The war had caused a great outcry against German-made goods, yet when peace came and dropped the barriers, the manufactures of Germany began to flood the world.

Germany's indemnity of L1,000,000,000 could only be paid from its manufactures, so the Allied nations took every opportunity to see that those goods got into circulation.

Though British, Russian and French merchants during the war had tried to "kill German trade," as money was urgently required the Allies had to let it live, and see that it had a vigorous life in order to get their indemnity without delay. That was why Australia, as well as other parts of the British Empire, was advised to lift tariff restrictions on German goods. It was an extraordinary request, and later on was to have a world-wide effect.
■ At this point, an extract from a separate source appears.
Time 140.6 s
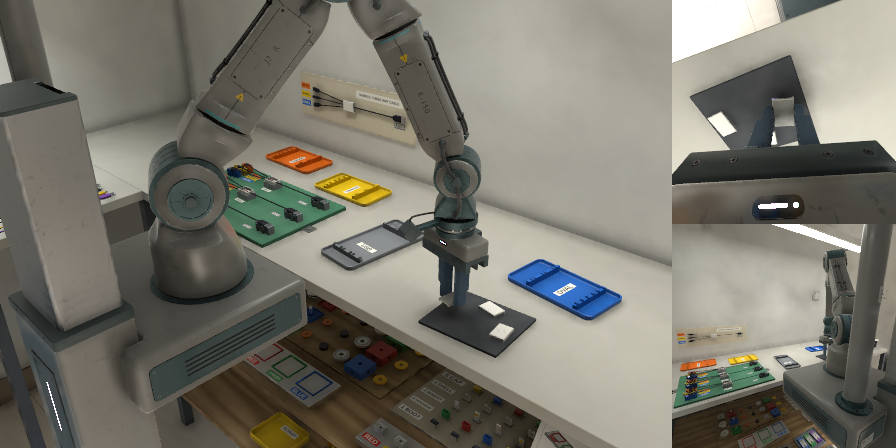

I remembered a remark Nap once made to me during one of our yarns whilst waiting behind the fighting lines on the Aisne for the dawn to call us into the air.

"It's blamed hard," he said, "to have this war in our life time. It's going to throw the world back thirty years, and thirty years in a fellow's life is a mighty big hunk. This war had to come. The world had been moving too quickly during the last ten years, which saw wireless, flying, radium, and other marvellous stunts—in fact, the world had rushed ahead so swiftly that it had to pull up to take breath. This war is giving the earth breathing space, but it's going to take thirty years to clear up the mess, wipe the stains away and patch mankind up physically and mentally."

But time proved that Nap, like all the other gloomy prophets of bad times, was wrong. The war speeded up things. Men, flushed with the activity of the battlefield, came back quick-witted. Country louts and city boys, who had been taken in hand and trained to physical perfection for the battlefield, came back in twelve months—men.

There was prosperity everywhere. All Western Europe, with the exception of Belgium had declared for Socialism. The Humanist (Socialist) trend of things made high wages for the workers everywhere. But the capitalists were being hit hard. Their factory profits were dwindling away under Humanist rule, and as each one went under, the Government would take over his business. Great estates were taxed and super-taxed, till the owners had to relinquish them.

The Socialistic ideal of "all sharing the wealth of the wealthy" was rapidly approaching, but bringing with it a social cataclysm.

There was no doubt of that. It was being hastened by the lessened output of the workers. The ca-canny system ruled everywhere. With good pay for little work there was no incentive to excel, and from "little work" to "no work" was an easy step for many, as under the Humanist rule the unemployed were also paid.

The people were rapidly losing self-respect. With their false idea of equality, discipline was difficult to maintain, and lawlessness was rife.

People were so sick of war that in most of the nations disarmament was an easy matter. Even the German Navy, that was passed over to the Allied nations at the termination of the war rapidly deteriorated from lack of discipline and reduced votes for upkeep.